The same dialogue occurs on calls to the phone company, the cell phone company, insurance companies, public utilities and most other businesses. Any day now I expect to be asked for my social security number to get an appointment for a haircut. Of course you also need a social security number to open a bank account. How else could they file accounts except under social security numbers?

This explains why the guy who parked the Hummer in the fire lane at Walmart or Waldbaums uses a credit card to pay for hair spray and the Hispanic behind him uses hundred dollar bills to buy his groceries. It’s a bitch for illegal aliens to get social security numbers. That also explains the big expos? about the flood of phony Pennsylvania plates, and inspection certificates on cars mysteriously driven by hispanics. Hey, in America, the land of the free, you got two choices- documents or no documents-and the second choice doesn’t count.Your friendly Department of Justice, under Attorney General John Ashcroft, says all this stuff and more is necessary to protect us against terrorism and maintain homeland security. Apparently they haven’t noticed that there are more Hispanics in President Bush’s cabinet than there are in all the branches of Al Qaeda put together.

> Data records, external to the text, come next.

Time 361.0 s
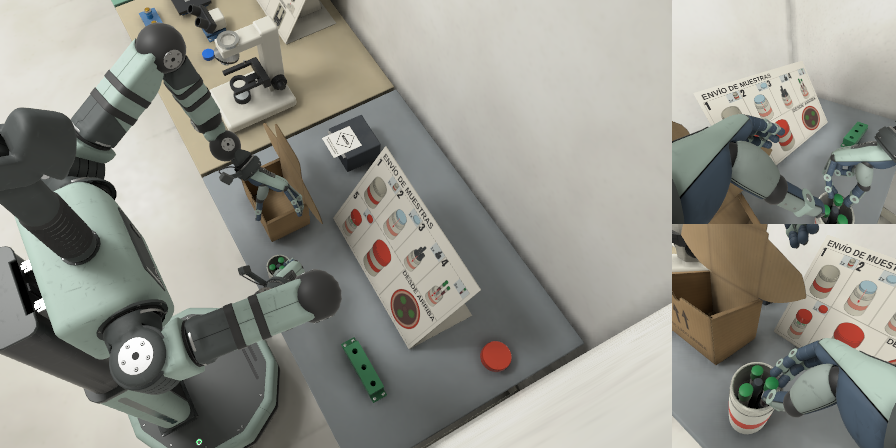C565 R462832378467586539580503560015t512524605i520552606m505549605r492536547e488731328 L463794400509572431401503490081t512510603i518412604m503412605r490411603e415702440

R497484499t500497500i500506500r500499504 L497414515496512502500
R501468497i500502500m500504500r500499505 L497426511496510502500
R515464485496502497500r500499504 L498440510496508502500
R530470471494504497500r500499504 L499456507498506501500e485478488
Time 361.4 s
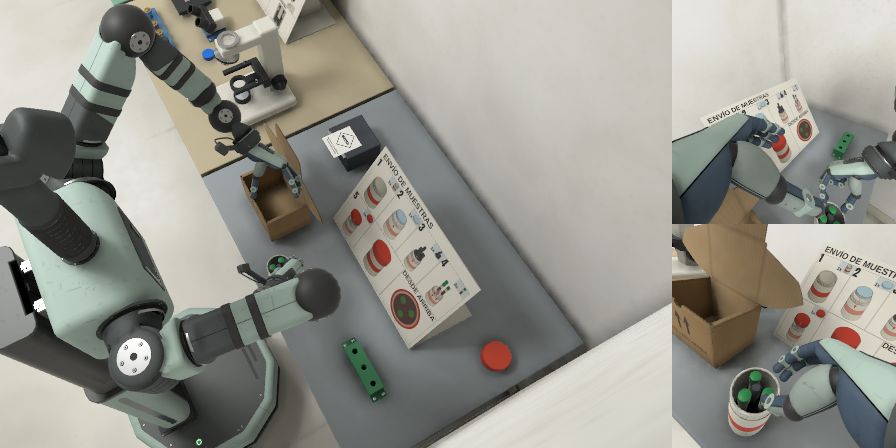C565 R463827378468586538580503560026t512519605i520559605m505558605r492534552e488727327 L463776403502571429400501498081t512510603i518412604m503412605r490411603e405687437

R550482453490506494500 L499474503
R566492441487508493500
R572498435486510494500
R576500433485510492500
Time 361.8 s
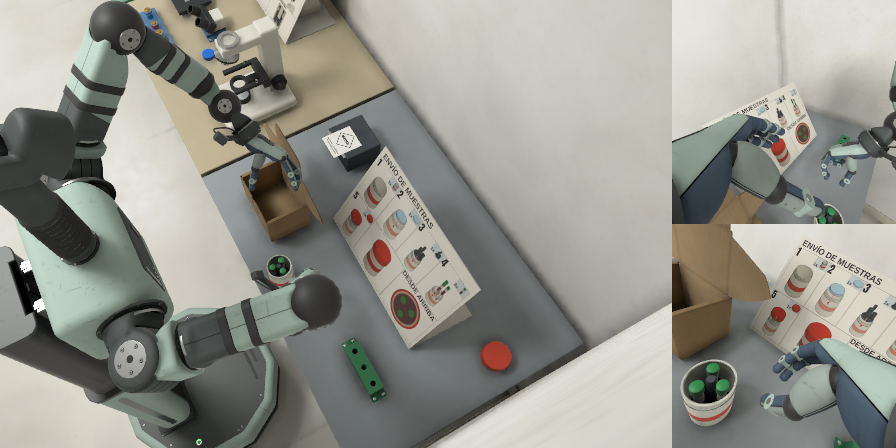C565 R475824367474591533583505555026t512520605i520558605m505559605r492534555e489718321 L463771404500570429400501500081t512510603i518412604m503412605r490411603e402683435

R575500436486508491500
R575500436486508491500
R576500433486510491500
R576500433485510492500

People don’t risk their lives walking across the Rio Grande and through the desert to become terrorists. They come here to America for the same reason Willie Sutton used to rob banks-because this is where the money is. Some might complain that a few years ago there were a few Puerto Rican terrorists. But they don’t count; they are Americans. Remember? True, a couple of Colombians, one or two Mexicans, may be involved in drugs. But this is another problem strictly Hecho en Estados Unidas, made in America. Nobody gets really rich selling coke to Colombians in Colombia. They ship the stuff north, to gringo land-because this is where the money is.

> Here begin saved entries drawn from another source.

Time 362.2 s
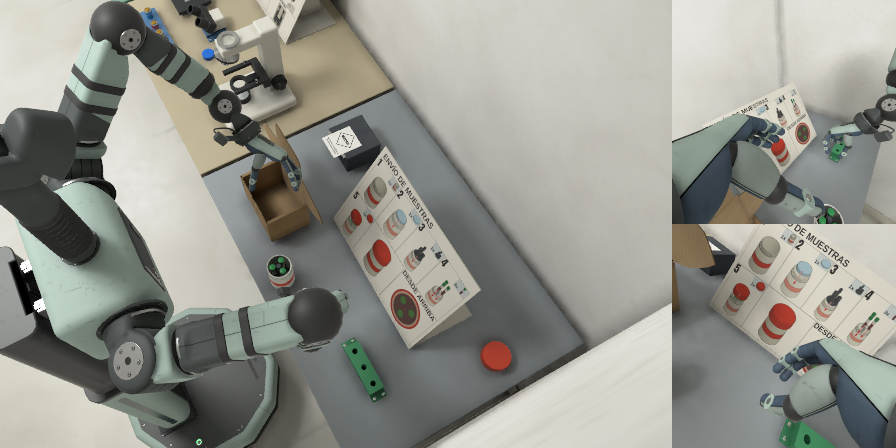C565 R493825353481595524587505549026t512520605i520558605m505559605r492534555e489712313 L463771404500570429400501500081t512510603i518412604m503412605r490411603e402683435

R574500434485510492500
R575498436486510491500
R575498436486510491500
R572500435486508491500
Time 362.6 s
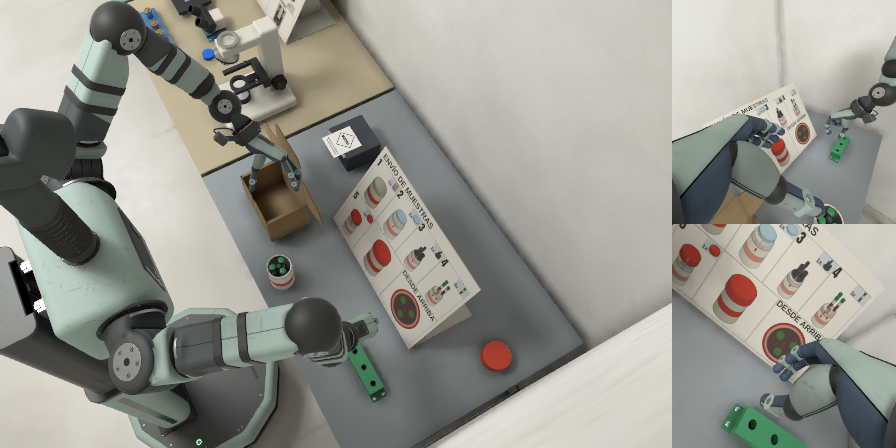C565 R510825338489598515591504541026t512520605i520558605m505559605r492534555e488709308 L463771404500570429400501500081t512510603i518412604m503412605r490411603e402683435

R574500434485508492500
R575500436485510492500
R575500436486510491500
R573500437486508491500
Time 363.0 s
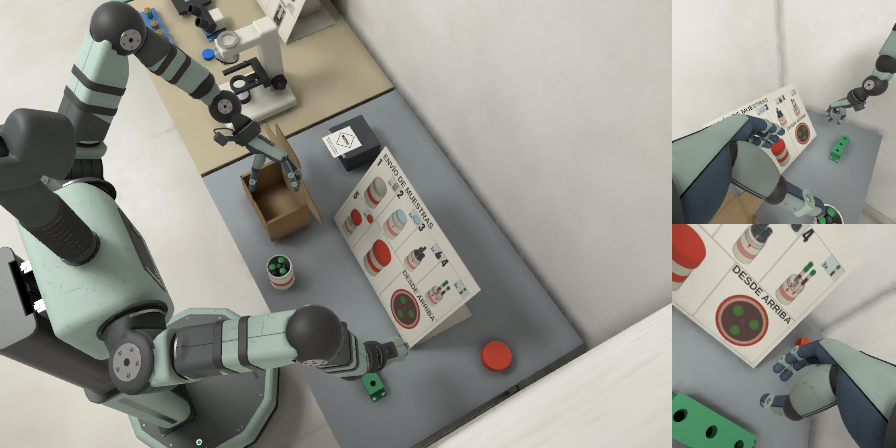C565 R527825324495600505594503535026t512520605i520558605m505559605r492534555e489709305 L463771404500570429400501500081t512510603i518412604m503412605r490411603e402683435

No matter what anyone says you can’t fix this problem by burning crops in Colombia or poppies in Afghanistan. These are not exactly price sensitive commodities. When is the last time some strung out druggy went “I’m down to my last hundred bucks I think I’ll skip that line of coke and buy a couple dollar menu items at McDonalds?” Doesn’t work that way.

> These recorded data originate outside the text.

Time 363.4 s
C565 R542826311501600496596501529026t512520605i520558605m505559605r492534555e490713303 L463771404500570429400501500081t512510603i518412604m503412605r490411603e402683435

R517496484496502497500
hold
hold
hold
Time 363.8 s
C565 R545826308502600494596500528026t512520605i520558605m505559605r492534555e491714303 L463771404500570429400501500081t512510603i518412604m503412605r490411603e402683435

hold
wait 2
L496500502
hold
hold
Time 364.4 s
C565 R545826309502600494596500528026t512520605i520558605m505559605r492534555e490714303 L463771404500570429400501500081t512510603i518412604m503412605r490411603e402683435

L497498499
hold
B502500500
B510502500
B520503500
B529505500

If draconian drug laws worked the strongest thing you could buy on the sidewalks of New York would be baby aspirin. A couple of grams of anything stronger will get you twenty years under the Rockefeller laws. But the sidewalks of New York remain the greatest drug bazaar you will find anywhere in the world. They may not be quite as open as the drug and gun tents outside Peshawar, but they’ve got more variety. By the way, what is “right” about the right wing anyway? Who got to choose that vocabulary? They used to say the political spectrum is circular with the far right meeting the far left at about the point that National Socialism Nazis meet communist Stalinist dictators. So why is one side of this point left and one side right? Why not rotate the circle one hundred and eighty degrees and put some new life into political debate. Let’s call the Democrats right and what’s left over, like Republicans, left. So pinko commie symp socialists would become right wing nuts. Radical states rights neocon survivalist isolationists would become left wing nuts. Where does Attorney General John Ashcroft get off being called right wing anyway? The Patriot Act, and tracing what books we take out of the library, sounds more like Big Brother watching, classic old left wing stuff.

Finally, the celebrity we need most out here in the Hamptons now is Patricia Cornwell. Never mind Jack the Ripper. What about Sam the Slasher or Bill the Butcher who has been dumping bodies in the woods along the LIE near Manorville? (Note the word “bodies”). Police have found the bodies of women with no heads and no hands. One report called the cause of death unknown-well, it wasn’t natural causes. And with no head and no hands it is unlikely the victims tied a rope around their neck, climbed a tall tree and jumped. Murder most foul crying out for a solution.